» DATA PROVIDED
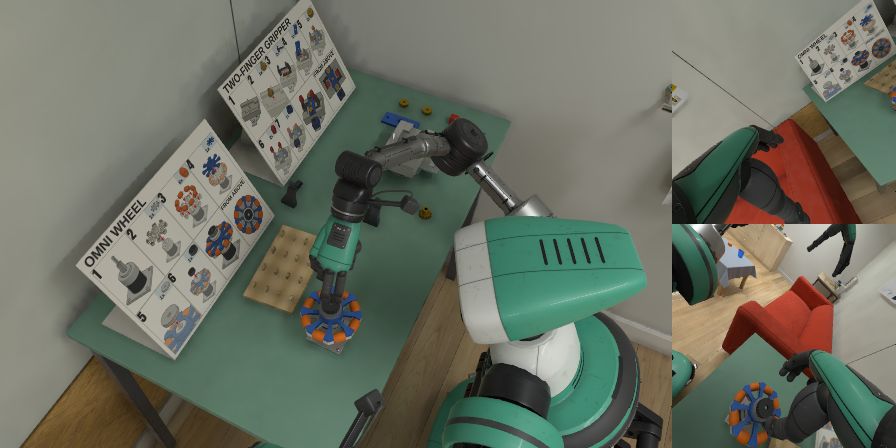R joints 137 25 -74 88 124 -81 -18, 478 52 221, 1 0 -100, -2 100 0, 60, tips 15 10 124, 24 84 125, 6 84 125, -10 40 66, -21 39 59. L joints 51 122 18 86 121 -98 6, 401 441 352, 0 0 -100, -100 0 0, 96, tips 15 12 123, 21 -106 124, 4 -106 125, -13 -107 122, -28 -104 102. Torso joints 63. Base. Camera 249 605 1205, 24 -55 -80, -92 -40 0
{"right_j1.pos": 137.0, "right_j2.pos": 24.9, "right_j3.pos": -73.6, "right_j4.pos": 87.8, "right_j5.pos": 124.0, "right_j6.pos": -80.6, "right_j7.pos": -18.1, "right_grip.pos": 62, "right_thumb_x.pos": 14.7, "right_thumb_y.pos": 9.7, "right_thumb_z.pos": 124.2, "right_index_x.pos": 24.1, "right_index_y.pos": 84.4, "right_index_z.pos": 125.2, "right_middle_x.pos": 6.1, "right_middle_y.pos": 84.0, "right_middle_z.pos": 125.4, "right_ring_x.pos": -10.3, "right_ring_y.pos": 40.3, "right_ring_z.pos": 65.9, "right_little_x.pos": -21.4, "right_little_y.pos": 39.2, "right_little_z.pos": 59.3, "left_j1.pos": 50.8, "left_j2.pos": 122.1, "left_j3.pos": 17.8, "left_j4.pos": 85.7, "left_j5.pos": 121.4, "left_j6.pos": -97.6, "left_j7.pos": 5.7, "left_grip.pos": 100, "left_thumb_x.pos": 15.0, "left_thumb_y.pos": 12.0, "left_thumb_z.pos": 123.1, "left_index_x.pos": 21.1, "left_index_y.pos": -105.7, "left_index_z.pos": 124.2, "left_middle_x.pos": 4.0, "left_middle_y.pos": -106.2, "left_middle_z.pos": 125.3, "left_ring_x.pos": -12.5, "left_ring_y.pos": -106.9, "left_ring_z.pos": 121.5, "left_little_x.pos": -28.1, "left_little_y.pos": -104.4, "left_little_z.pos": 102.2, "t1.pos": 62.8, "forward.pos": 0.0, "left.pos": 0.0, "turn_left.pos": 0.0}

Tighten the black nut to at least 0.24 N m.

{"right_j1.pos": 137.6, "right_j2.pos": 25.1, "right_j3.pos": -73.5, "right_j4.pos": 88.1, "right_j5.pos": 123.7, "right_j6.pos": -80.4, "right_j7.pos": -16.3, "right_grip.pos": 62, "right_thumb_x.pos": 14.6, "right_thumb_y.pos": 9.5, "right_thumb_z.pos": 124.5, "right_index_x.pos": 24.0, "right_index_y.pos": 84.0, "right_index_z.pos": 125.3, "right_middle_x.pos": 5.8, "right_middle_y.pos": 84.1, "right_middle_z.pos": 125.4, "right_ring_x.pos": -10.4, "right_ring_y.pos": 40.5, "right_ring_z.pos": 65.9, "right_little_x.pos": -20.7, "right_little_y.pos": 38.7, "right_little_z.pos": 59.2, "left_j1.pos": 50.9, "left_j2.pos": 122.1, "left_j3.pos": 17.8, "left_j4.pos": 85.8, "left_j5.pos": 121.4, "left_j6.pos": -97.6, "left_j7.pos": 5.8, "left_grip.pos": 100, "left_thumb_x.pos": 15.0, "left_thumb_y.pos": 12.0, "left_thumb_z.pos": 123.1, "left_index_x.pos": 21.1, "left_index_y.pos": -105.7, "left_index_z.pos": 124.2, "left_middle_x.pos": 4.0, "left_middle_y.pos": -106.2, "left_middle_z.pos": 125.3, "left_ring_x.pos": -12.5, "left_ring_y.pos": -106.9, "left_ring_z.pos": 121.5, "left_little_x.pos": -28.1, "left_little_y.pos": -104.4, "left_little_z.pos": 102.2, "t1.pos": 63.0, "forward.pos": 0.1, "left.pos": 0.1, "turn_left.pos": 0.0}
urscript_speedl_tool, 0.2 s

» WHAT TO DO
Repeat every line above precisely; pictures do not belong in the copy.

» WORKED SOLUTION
R joints 137 25 -74 88 124 -81 -18, 478 52 221, 1 0 -100, -2 100 0, 60, tips 15 10 124, 24 84 125, 6 84 125, -10 40 66, -21 39 59. L joints 51 122 18 86 121 -98 6, 401 441 352, 0 0 -100, -100 0 0, 96, tips 15 12 123, 21 -106 124, 4 -106 125, -13 -107 122, -28 -104 102. Torso joints 63. Base. Camera 249 605 1205, 24 -55 -80, -92 -40 0
{"right_j1.pos": 137.0, "right_j2.pos": 24.9, "right_j3.pos": -73.6, "right_j4.pos": 87.8, "right_j5.pos": 124.0, "right_j6.pos": -80.6, "right_j7.pos": -18.1, "right_grip.pos": 62, "right_thumb_x.pos": 14.7, "right_thumb_y.pos": 9.7, "right_thumb_z.pos": 124.2, "right_index_x.pos": 24.1, "right_index_y.pos": 84.4, "right_index_z.pos": 125.2, "right_middle_x.pos": 6.1, "right_middle_y.pos": 84.0, "right_middle_z.pos": 125.4, "right_ring_x.pos": -10.3, "right_ring_y.pos": 40.3, "right_ring_z.pos": 65.9, "right_little_x.pos": -21.4, "right_little_y.pos": 39.2, "right_little_z.pos": 59.3, "left_j1.pos": 50.8, "left_j2.pos": 122.1, "left_j3.pos": 17.8, "left_j4.pos": 85.7, "left_j5.pos": 121.4, "left_j6.pos": -97.6, "left_j7.pos": 5.7, "left_grip.pos": 100, "left_thumb_x.pos": 15.0, "left_thumb_y.pos": 12.0, "left_thumb_z.pos": 123.1, "left_index_x.pos": 21.1, "left_index_y.pos": -105.7, "left_index_z.pos": 124.2, "left_middle_x.pos": 4.0, "left_middle_y.pos": -106.2, "left_middle_z.pos": 125.3, "left_ring_x.pos": -12.5, "left_ring_y.pos": -106.9, "left_ring_z.pos": 121.5, "left_little_x.pos": -28.1, "left_little_y.pos": -104.4, "left_little_z.pos": 102.2, "t1.pos": 62.8, "forward.pos": 0.0, "left.pos": 0.0, "turn_left.pos": 0.0}

Tighten the black nut to at least 0.24 N m.

{"right_j1.pos": 137.6, "right_j2.pos": 25.1, "right_j3.pos": -73.5, "right_j4.pos": 88.1, "right_j5.pos": 123.7, "right_j6.pos": -80.4, "right_j7.pos": -16.3, "right_grip.pos": 62, "right_thumb_x.pos": 14.6, "right_thumb_y.pos": 9.5, "right_thumb_z.pos": 124.5, "right_index_x.pos": 24.0, "right_index_y.pos": 84.0, "right_index_z.pos": 125.3, "right_middle_x.pos": 5.8, "right_middle_y.pos": 84.1, "right_middle_z.pos": 125.4, "right_ring_x.pos": -10.4, "right_ring_y.pos": 40.5, "right_ring_z.pos": 65.9, "right_little_x.pos": -20.7, "right_little_y.pos": 38.7, "right_little_z.pos": 59.2, "left_j1.pos": 50.9, "left_j2.pos": 122.1, "left_j3.pos": 17.8, "left_j4.pos": 85.8, "left_j5.pos": 121.4, "left_j6.pos": -97.6, "left_j7.pos": 5.8, "left_grip.pos": 100, "left_thumb_x.pos": 15.0, "left_thumb_y.pos": 12.0, "left_thumb_z.pos": 123.1, "left_index_x.pos": 21.1, "left_index_y.pos": -105.7, "left_index_z.pos": 124.2, "left_middle_x.pos": 4.0, "left_middle_y.pos": -106.2, "left_middle_z.pos": 125.3, "left_ring_x.pos": -12.5, "left_ring_y.pos": -106.9, "left_ring_z.pos": 121.5, "left_little_x.pos": -28.1, "left_little_y.pos": -104.4, "left_little_z.pos": 102.2, "t1.pos": 63.0, "forward.pos": 0.1, "left.pos": 0.1, "turn_left.pos": 0.0}
urscript_speedl_tool, 0.2 s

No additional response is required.